The stern look on Mary’s face fell. “She’s not here. She took the day off today. She never takes the day off.”
That was all Luke needed to hear. He raced to Elaine’s home on foot, not wanting to deal with the traffic stops. Racing up the steps to her porch, he knocked.
He was about to knock a second time when the door opened, and there she was. Her hair was down. She wore a t-shirt with no cardigan. Elaine’s face was impassive as she regarded him like she barely knew him.
“Let me explain,” he said.
The smile that tugged at the corner of her mouth was not a pretty affair. “That’s what my dad always said.”
“Paul got hurt—”
“It doesn’t matter.”
“It does,” Luke insisted. “I didn’t mean to hurt you.”
“But it did hurt,” Elaine said. “Just like I thought it would. Imagine if I’d actually fallen in love with you.”

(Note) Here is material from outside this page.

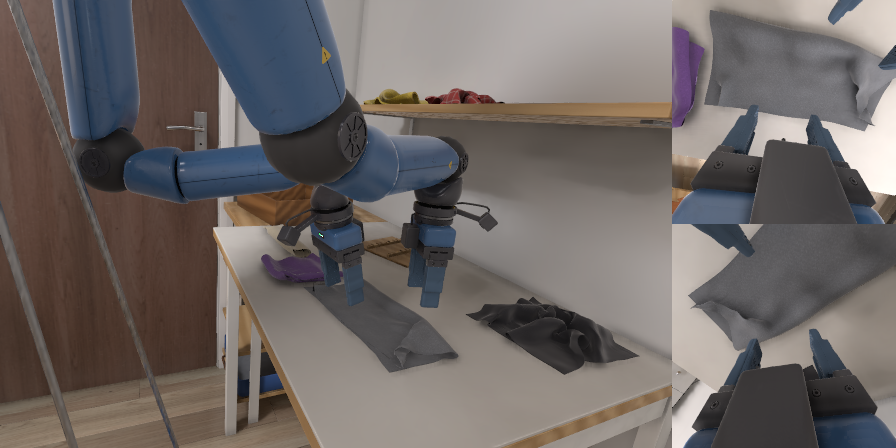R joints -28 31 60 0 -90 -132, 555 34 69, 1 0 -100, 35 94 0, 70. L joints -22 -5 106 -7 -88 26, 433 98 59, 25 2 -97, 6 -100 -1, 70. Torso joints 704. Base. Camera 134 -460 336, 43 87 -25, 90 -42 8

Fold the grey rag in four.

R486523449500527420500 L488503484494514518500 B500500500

That hit him straight in the heart. Because he was falling in love with her. He wanted to spend his days loving on her. He wanted to spend his time showing her what love could really be like. But more importantly, Luke wanted Elaine to not be afraid to fall in love with him.
“Don’t back away from this,” he said.
But she was shaking her head and backing away from the door. “It’s not your fault. I’m just not built for this.”
Luke could see the pain in her eyes. Once again, he’d hurt the one he cared about. He needed to regroup. He stepped to the side and heard a crash.
The pot he’d stepped into on their first night, the one that had spilled its innards, it was now broken into large pieces. The flower's leaves and bulbs crashed down onto the ground. The soil that had protected it was now slipping through the cracks of the porch and showing the plant's roots.
“I can fix it,” he said.
“It doesn’t matter. The cracks were already there.”
Luke looked back to her. It was as though the life had gone out of her eyes, out of her very being. He wanted to reach out to her, to grab hold of her and pull her close, but she was too far away.
“Elaine, relationships aren’t perfect. People make mistakes. I make mistakes. I use my body as cover to save the ones I care about. I don’t always look before I cross the street.”
She wouldn’t meet his gaze. She looked suddenly weary and tired. Luke went to her, but she backed up behind the door. Her body stood rooted on the threshold, not letting him pass into her inner sanctuary.
“Let me try and fix this,” he begged.
Elaine looked into his eyes. There was a tiny spark of hope. But mostly there was fear. And the fear won out.
“There are just too many cracks. It’s not your fault.” She shook her head, stepping back behind the door and closing it with a quiet snick.
But Luke wasn’t giving up. Not on her. Not on them.
He picked up the pieces of the broken pot and backed down the steps.